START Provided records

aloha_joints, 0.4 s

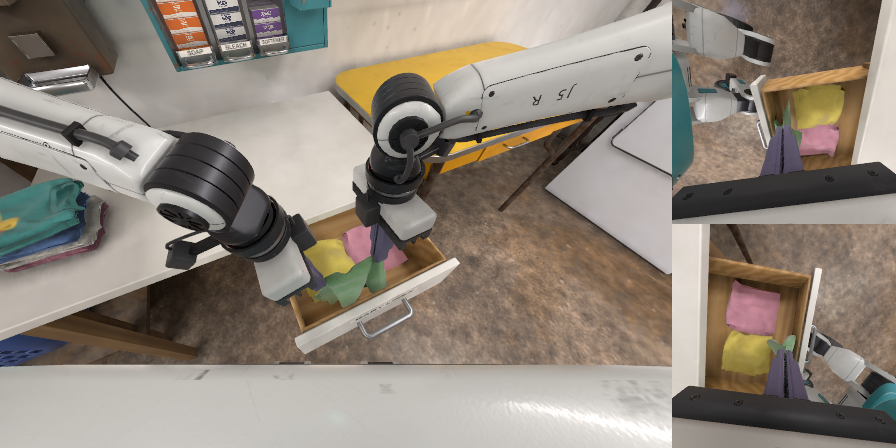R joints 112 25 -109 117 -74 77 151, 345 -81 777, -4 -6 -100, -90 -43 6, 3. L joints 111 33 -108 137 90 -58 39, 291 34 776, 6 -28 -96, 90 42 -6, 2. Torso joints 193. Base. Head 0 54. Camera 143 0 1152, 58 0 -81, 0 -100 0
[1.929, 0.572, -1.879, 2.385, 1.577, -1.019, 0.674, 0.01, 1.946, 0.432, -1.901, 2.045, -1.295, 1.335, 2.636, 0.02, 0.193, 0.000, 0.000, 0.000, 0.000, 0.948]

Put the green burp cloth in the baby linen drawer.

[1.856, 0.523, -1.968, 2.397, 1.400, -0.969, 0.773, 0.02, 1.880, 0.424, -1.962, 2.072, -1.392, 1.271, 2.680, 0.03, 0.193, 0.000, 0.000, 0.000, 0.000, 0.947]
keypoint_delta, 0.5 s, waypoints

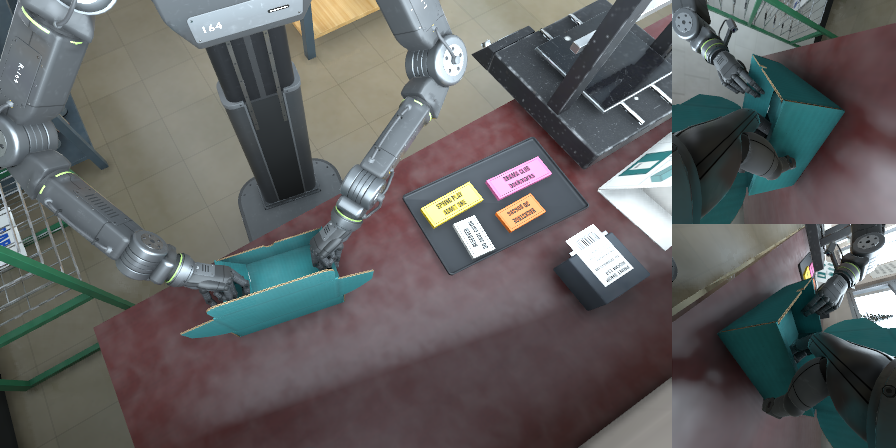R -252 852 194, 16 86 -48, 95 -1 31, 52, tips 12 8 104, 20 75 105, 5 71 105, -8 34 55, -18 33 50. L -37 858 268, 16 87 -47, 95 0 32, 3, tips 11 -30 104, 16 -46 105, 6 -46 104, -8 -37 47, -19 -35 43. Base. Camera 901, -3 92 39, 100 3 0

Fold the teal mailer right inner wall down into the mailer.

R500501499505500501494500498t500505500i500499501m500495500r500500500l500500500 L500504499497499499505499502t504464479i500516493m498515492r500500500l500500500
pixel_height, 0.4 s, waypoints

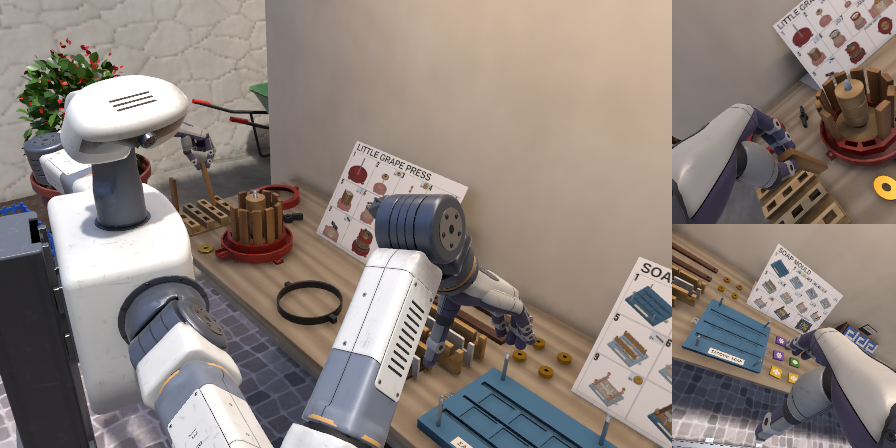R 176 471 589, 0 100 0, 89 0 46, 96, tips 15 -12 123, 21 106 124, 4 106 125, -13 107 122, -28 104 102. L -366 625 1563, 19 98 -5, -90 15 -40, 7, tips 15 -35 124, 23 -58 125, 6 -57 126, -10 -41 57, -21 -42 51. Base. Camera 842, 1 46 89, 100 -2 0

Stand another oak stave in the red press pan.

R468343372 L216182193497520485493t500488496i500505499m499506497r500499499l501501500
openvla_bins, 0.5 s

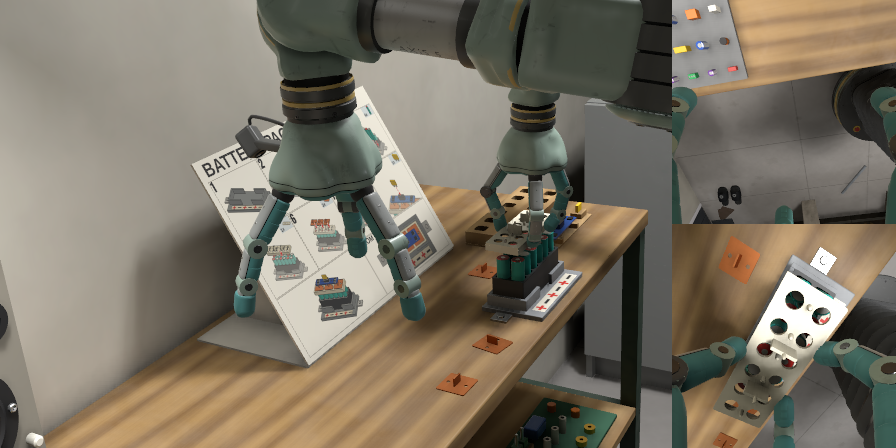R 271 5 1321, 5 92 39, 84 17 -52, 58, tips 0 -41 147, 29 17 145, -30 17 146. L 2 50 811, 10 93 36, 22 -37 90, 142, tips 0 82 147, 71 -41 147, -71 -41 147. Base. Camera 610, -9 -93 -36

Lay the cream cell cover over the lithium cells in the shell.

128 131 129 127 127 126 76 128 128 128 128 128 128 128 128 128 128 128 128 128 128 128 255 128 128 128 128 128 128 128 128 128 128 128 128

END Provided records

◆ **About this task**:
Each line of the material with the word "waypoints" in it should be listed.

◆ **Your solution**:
keypoint_delta, 0.5 s, waypoints
pixel_height, 0.4 s, waypoints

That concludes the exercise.